Financiamento público de eventos privados

Realmente, quando nos deparamos com quase cinco milhões para a construção de um palco para servir para dois dias parece-nos um exagero! Bom, mas depois parece que não é para dois dias, mas que afinal vai servir a cidade de Lisboa nos próximos tempos para eventos futuros! Em todo o caso, é muito dinheiro… muitíssimo…

Eu, sinceramente, não tenho falado muito da Jornada Mundial da Juventude (JMJ), mas a revelação dos custos da empreitada para a construção do Palco para o encontro final com os jovens leva-me a dar uma palavra.

Um dos padres que me formou, que é hoje um proeminente bispo, costumava dizer: «Onde entra o dinheiro, sai o Espírito». Isto tenho verificado ao longo da minha vida de padre: sempre que me meti em coisas que envolvem dinheiro, sempre acabei por perder o Espírito que me conduz a mim e à Igreja. 

Isto está claro e explicito no Evangelho no episódio de Judas quando uma mulher gasta um perfume muito caro, feito de nardo, para o colocar sobre os seus pés e enxugando-os com os cabelos. Judas Iscariotes disse: «Por que não se vendeu este perfume por trezentas moedas para distribuir pelos pobres?» (Jo 12, 6). 

Na realidade, Jesus tinha toda a razão… Para quê gastar dinheiro com perfumes para ungir os pés de Jesus? Para quê? Não seria melhor dar aos pobres? Realmente, podemos todos pensar assim: para quê gastar dinheiro em arte? Para quê investir na beleza? Para quê desperdiçar o dinheiro em cultura? Não seria melhor que o Governo, em vez de construir um novo Museu de Arte Contemporânea, desse o dinheiro aos pobres?

Realmente, quando nos deparamos com quase cinco milhões para a construção de um palco para servir para dois dias parece-nos um exagero! Bom, mas depois parece que não é para dois dias, mas que afinal vai servir a cidade de Lisboa nos próximos tempos para eventos futuros! Em todo o caso, é muito dinheiro… muitíssimo mesmo…
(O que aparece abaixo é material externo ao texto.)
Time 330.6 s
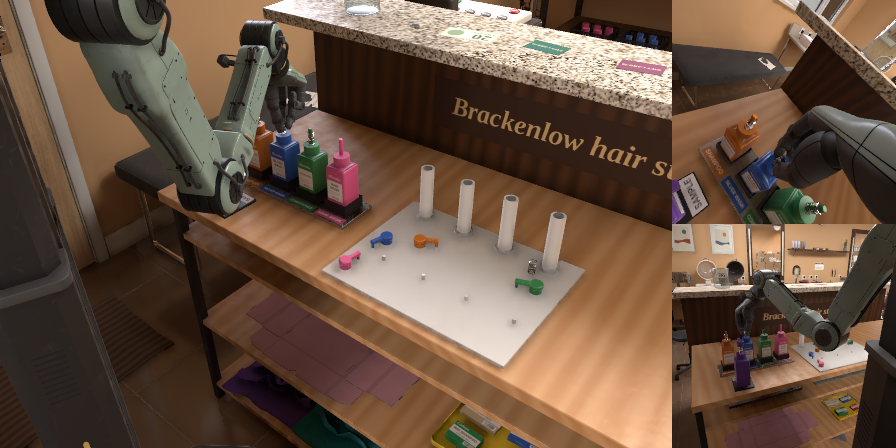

Fui ver quanto é que, no ano passado (2022), a Câmara Municipal de Lisboa gastou só para a realização da Web Summit e encontrei a seguinte notícia: «A Câmara de Lisboa vai atribuir de 6,3 milhões de euros à Associação de Turismo de Lisboa (ATL) para a realização da próxima edição da conferência Web Summit, que decorre de 1 a 4 de novembro». Quantos participantes? Cerca de cinquenta mil…

Não quero estar aqui a justificar o investimento feito pelas entidades públicas para recebermos em Portugal um evento que envolve milhões de pessoas. Digo milhões, porque não são só os jovens que virão para as jornadas que serão envolvidos, mas os milhões de voluntários portugueses e famílias que hão de abrir as portas para acolher os jovens durante aquela semana. 

Vou voltar ao Evangelho de São João que conta o episódio da mulher que perfuma os pés de Jesus e onde Judas demonstrou a sua enorme caridade para com os pobres. Sabem o que diz o Evangelho como comentário? Vou transcrever: «Judas não disse aquilo por ter amor aos pobres, mas porque era ladrão. Era ele que tinha a bolsa do dinheiro e roubava do que lá se metia».

Não vale a pena explicar o que vai acontecer durante as semanas da Jornadas Mundiais da Juventude. Ninguém vai querer saber… O que importa é o dinheiro… 

Na semana passada o Papa Francisco pediu às famílias portuguesas que abram a sua casa para receberem os jovens das diferentes culturas do mundo e o vídeo mereceu uma breve notícia com um minuto. Em contraste, o dinheiro gasto pela Câmara Municipal de Lisboa já fez correr muita tinta e muitas falas.

Eu, por minha parte, posso dizer que vale a pena participar e estar atento a este acontecimento tão maravilhoso. Digo-o porque já participei nas Jornadas Mundiais de Paris (1997), Roma (2000), Toronto (2002), Colónia (2005), Madrid, (2011), Cracóvia (2016). Tenho um grande curriculum em JMJ. Garanto-vos que sou muito crítico de muitas coisas, mas se voltei a participar em todas elas, é porque são, de fato, um dos acontecimentos que mais transforma a vida das cidades.